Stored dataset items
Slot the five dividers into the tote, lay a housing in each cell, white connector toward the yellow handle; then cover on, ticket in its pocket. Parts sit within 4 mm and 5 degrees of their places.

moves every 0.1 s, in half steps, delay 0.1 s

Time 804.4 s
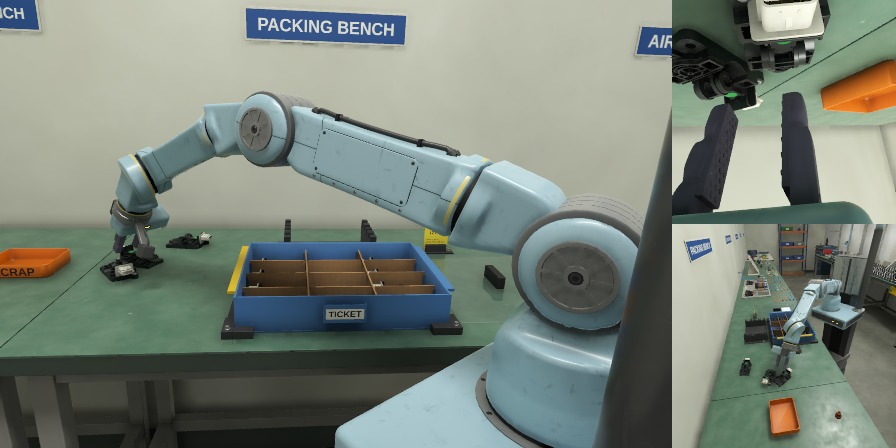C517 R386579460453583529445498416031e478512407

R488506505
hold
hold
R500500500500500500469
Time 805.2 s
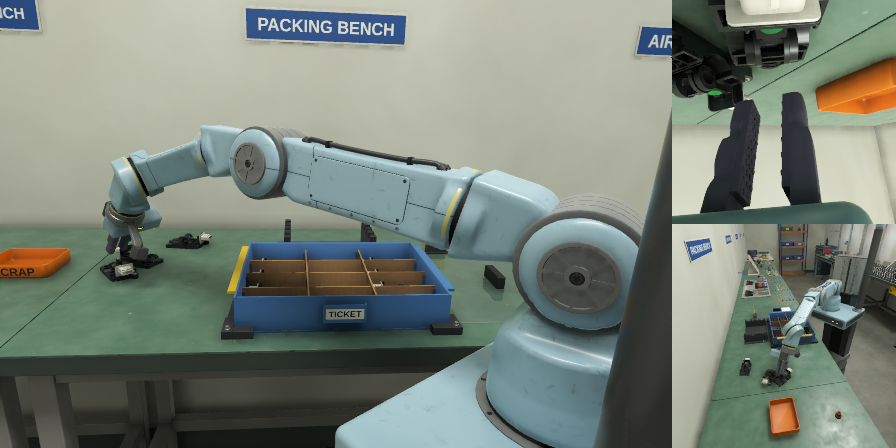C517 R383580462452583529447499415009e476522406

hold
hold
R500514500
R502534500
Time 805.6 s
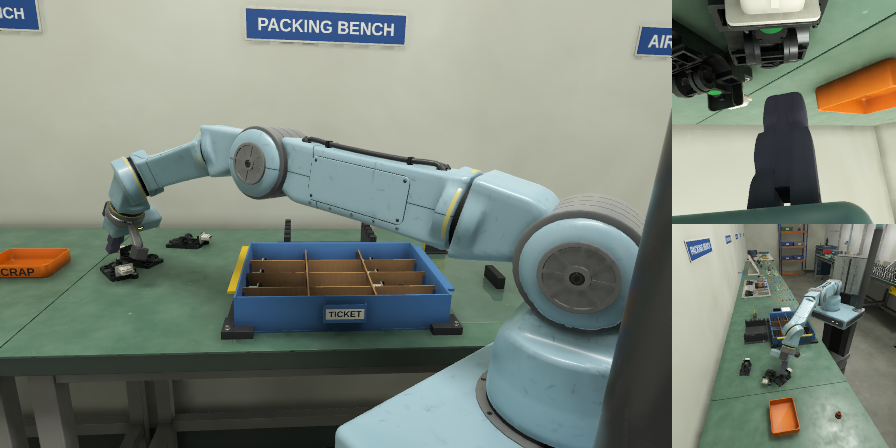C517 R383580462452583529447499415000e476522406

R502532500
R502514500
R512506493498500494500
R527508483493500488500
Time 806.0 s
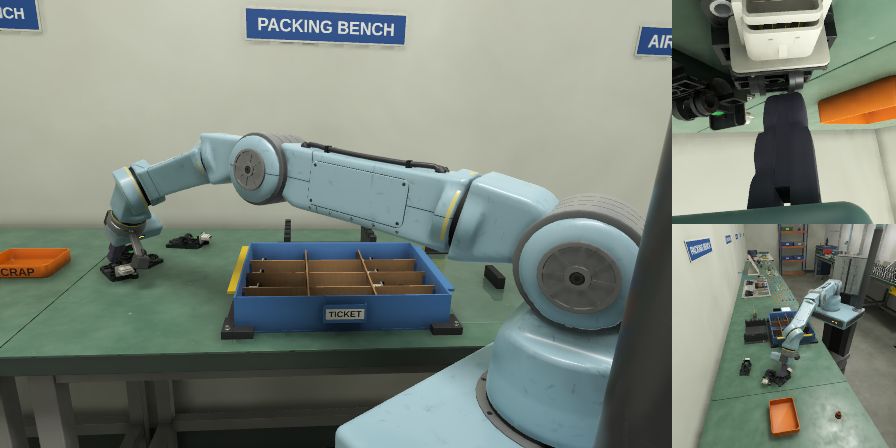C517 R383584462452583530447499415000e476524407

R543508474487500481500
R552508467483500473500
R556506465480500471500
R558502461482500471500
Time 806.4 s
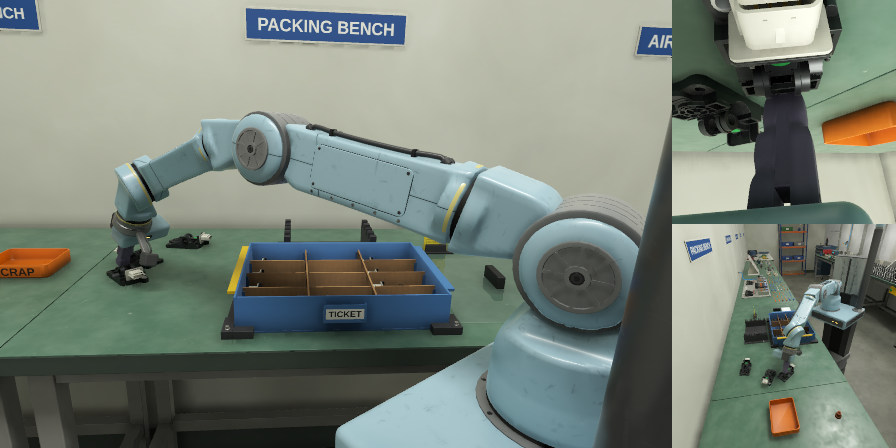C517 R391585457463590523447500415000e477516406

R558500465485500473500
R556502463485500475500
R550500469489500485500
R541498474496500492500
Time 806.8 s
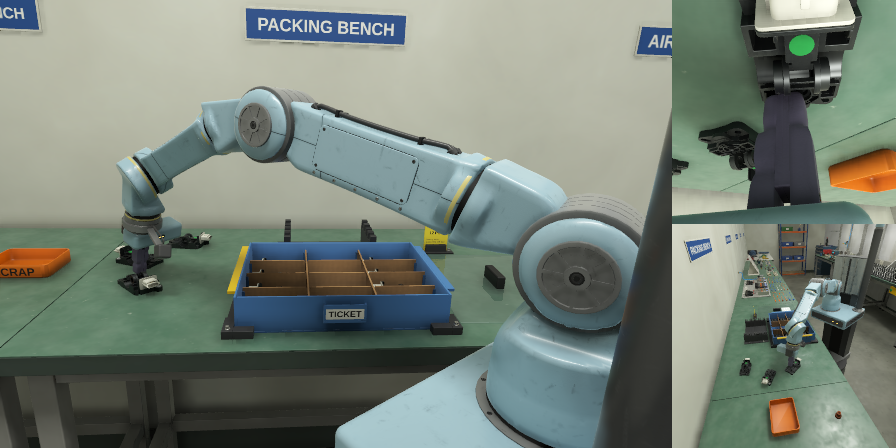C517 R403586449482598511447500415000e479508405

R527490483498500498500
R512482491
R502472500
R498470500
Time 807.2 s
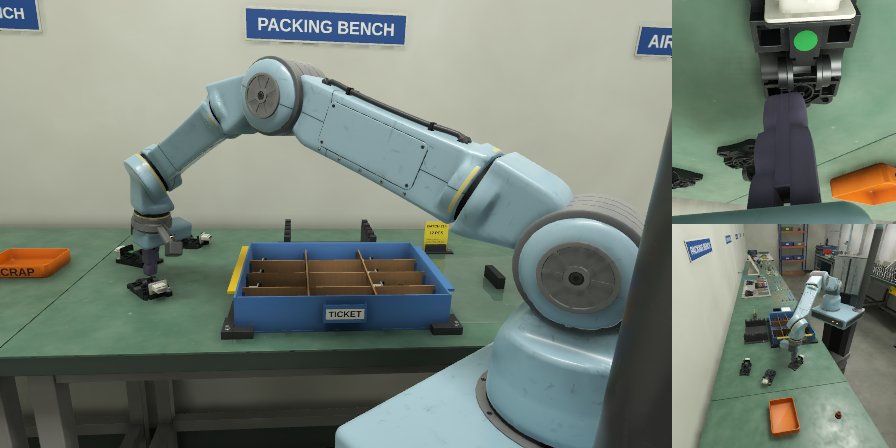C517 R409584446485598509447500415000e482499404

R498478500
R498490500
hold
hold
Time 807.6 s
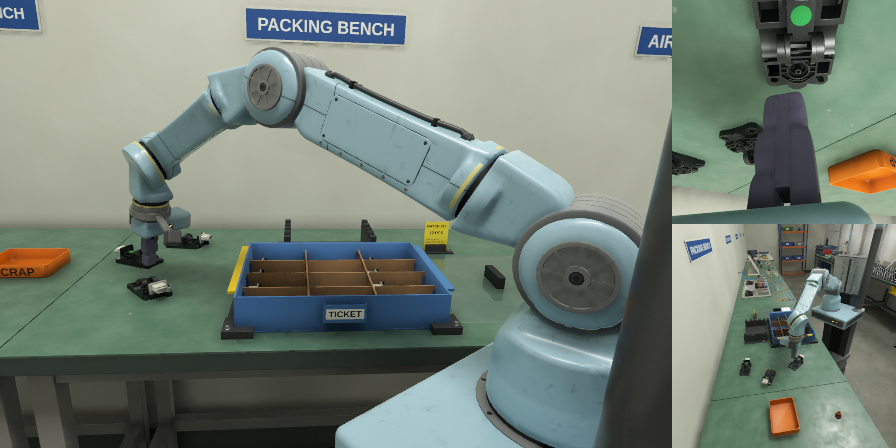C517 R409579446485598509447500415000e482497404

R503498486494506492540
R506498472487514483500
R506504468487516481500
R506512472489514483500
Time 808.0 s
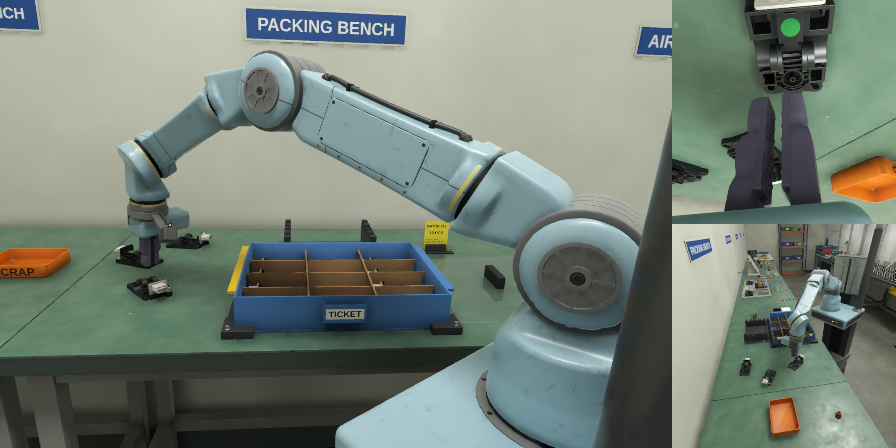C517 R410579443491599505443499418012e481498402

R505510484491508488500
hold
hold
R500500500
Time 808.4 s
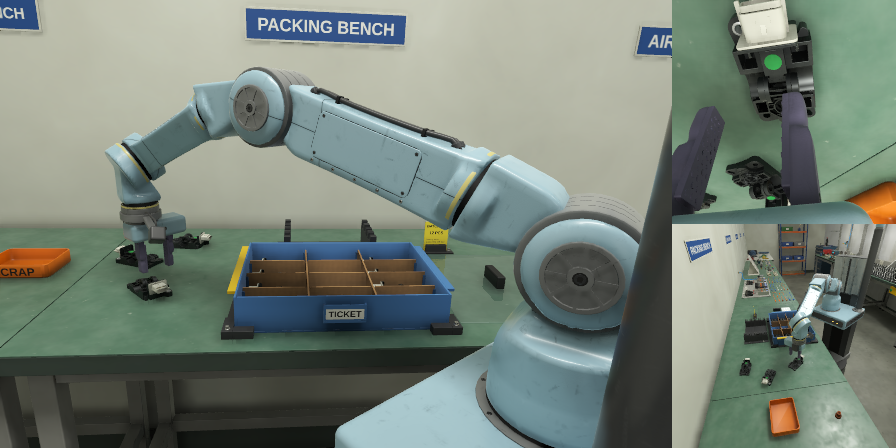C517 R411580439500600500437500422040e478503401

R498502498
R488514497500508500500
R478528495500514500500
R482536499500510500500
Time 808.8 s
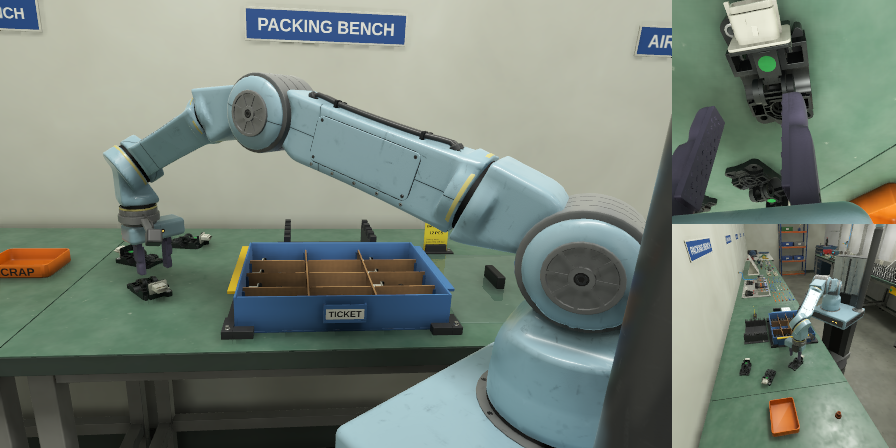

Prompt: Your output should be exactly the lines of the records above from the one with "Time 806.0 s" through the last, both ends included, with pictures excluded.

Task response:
Time 806.0 s
C517 R383584462452583530447499415000e476524407

R543508474487500481500
R552508467483500473500
R556506465480500471500
R558502461482500471500
Time 806.4 s
C517 R391585457463590523447500415000e477516406

R558500465485500473500
R556502463485500475500
R550500469489500485500
R541498474496500492500
Time 806.8 s
C517 R403586449482598511447500415000e479508405

R527490483498500498500
R512482491
R502472500
R498470500
Time 807.2 s
C517 R409584446485598509447500415000e482499404

R498478500
R498490500
hold
hold
Time 807.6 s
C517 R409579446485598509447500415000e482497404

R503498486494506492540
R506498472487514483500
R506504468487516481500
R506512472489514483500
Time 808.0 s
C517 R410579443491599505443499418012e481498402

R505510484491508488500
hold
hold
R500500500
Time 808.4 s
C517 R411580439500600500437500422040e478503401

R498502498
R488514497500508500500
R478528495500514500500
R482536499500510500500
Time 808.8 s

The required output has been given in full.